Foto: Republika/Musiron
Anak sedang melihat hewan kurban yang akan dikuliti sebelum dagingnya dipotong.

REPUBLIKA.CO.ID,  JAKARTA -- Kulit hewan sering kali dimanfaatkan sebagai bahan produksi tas, dompet, sepatu, dan ikat pinggang. Nilai jualnya bahkan, sangat tinggi di pasaran. Bagi konsumen Muslim, segala produk yang digunakan tentu harus yang halal.

Barang-barang yang bahannya dari kulit hewan bisa saja tidak jelas kehalalan dan kesuciannya. Karena itu, Majelis Ulama Indonesia (MUI) pada ta hun 2014 lalu mengeluarkan fatwa tentang hal ini guna memberikan penjelasan kepada masyarakat. Berbagai rujukan baik dari Alquran, hadis, pendapat ulama, dan kaidah fikih diambil oleh MUI. Sehingga, fatwa yang dikeluarkan sangat kuat dan tidak di ragukan lagi.

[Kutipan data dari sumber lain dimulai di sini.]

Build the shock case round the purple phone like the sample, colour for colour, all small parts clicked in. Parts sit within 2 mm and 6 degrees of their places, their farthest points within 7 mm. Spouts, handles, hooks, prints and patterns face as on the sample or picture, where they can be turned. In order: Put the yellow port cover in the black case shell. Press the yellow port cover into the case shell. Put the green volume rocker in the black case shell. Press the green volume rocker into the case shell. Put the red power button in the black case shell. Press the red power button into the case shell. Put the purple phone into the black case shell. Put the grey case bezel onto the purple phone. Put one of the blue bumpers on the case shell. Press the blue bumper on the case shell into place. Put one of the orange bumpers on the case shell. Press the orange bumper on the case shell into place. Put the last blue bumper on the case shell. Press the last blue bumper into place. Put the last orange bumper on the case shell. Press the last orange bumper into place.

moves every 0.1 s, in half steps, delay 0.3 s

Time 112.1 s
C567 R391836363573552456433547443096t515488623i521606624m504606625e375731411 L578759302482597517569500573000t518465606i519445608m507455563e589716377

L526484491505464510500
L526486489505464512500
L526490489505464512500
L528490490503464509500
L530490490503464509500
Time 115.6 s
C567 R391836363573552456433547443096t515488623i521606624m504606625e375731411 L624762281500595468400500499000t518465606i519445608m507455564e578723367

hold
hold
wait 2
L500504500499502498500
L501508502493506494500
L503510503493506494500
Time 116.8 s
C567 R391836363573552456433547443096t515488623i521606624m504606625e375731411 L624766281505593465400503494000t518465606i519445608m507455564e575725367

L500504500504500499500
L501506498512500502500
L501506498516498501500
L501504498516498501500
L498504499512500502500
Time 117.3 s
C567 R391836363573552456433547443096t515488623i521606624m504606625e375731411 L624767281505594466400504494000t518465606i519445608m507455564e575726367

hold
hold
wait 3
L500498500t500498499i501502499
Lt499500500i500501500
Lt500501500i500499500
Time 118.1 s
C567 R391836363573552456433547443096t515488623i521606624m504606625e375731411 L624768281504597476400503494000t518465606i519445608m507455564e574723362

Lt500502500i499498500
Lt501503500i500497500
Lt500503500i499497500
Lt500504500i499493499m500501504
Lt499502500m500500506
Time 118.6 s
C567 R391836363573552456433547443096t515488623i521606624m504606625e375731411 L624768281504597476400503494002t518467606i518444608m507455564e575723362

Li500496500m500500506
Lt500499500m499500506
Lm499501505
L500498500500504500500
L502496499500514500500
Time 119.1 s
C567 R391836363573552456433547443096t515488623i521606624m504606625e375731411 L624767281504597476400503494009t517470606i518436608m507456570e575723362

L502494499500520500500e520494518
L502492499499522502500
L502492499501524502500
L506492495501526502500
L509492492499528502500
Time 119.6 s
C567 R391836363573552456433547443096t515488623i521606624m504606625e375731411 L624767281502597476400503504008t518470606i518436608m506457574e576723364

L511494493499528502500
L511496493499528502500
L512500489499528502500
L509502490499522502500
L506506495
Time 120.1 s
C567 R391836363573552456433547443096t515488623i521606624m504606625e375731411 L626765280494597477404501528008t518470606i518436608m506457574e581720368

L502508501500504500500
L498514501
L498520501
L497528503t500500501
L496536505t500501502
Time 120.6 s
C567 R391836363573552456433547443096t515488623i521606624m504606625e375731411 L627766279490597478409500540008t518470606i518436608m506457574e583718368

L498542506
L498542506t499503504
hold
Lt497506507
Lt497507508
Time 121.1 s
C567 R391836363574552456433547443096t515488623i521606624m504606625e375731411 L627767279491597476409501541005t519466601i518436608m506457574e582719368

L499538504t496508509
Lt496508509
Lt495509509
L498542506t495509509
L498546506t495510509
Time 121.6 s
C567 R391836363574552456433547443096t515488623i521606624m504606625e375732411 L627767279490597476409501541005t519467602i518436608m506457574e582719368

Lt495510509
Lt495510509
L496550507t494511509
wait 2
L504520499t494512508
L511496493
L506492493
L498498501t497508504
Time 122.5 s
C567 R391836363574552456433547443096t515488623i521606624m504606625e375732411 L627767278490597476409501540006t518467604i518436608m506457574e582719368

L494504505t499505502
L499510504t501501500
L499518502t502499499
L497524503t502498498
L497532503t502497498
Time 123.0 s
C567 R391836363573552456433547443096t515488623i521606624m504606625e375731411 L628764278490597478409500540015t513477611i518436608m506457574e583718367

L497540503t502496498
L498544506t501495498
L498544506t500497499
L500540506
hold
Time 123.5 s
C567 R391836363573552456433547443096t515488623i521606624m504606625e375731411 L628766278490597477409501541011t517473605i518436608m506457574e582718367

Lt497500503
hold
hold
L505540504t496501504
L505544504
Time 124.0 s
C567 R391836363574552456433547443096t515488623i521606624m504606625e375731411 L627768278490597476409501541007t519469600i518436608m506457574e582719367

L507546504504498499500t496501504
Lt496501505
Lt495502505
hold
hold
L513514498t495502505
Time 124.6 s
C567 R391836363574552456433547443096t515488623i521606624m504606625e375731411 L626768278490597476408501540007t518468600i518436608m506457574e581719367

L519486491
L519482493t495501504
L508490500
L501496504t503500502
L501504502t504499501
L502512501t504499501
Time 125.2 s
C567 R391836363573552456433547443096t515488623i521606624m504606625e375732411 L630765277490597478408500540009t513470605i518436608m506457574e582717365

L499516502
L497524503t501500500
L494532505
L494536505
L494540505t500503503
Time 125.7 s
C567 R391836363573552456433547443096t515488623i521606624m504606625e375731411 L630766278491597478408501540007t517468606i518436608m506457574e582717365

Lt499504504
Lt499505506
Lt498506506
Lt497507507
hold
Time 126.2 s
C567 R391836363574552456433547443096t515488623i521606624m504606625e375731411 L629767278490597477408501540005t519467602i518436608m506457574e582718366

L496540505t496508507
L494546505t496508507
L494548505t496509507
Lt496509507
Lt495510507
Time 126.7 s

Seperti ayat Alquran yang menjelaskan manfaat ciptaan Allah SWT secara umum untuk kepentingan manusia, yaitu surah al-Baqarah (2): 29 "Dia-lah Allah yang menjadikan segala yang ada di bumi kamu..."

Kemudian, ada pula ayat Alquran tentang jenis barang yang diharamkan, seperti dalam surah al- An'am (6): 145 "Katakanlah: Tiadalah aku peroleh dalam wahyu yang diwahyukan kepadaku sesuatu yang diharamkan bagi orang yang hendak memakannya, kecuali kalau makanan itu bangkai, darah yang mengalir, atau daging babi—karena sesungguhnya semua itu kotor atau binatang yang disembelih atas nama selain Allah. Barang siapa yang dalam keadaan terpaksa (memakannya) sedang ia tidak menginginkannya dan tidak (pula) melampaui batas, sesungguhnya Tuhanmu Maha Pengampun, Maha Penyayang,".

Beberapa hadis nabi menerangkan kulit hewan yang disamak. MUI merujuk dari hadis nabi tentang kesucian kulit bangkai yang disamak, yaitu dari "Ibn Abbas ra ia berkata: Nabi SAW menemukan kambing yang merupakan sedekah kepada Maimunah dalam keadaan mati. Nabi SAW bersabda: mengapa kalian tidak mengambil manfaat dengan kulitnya? Para sahabat menjawab: kambing itu telah jadi bangkai. Kemudian, Rasul SAW pun menjawab: Hanya haram memakannya." (HR Al-Bukhari).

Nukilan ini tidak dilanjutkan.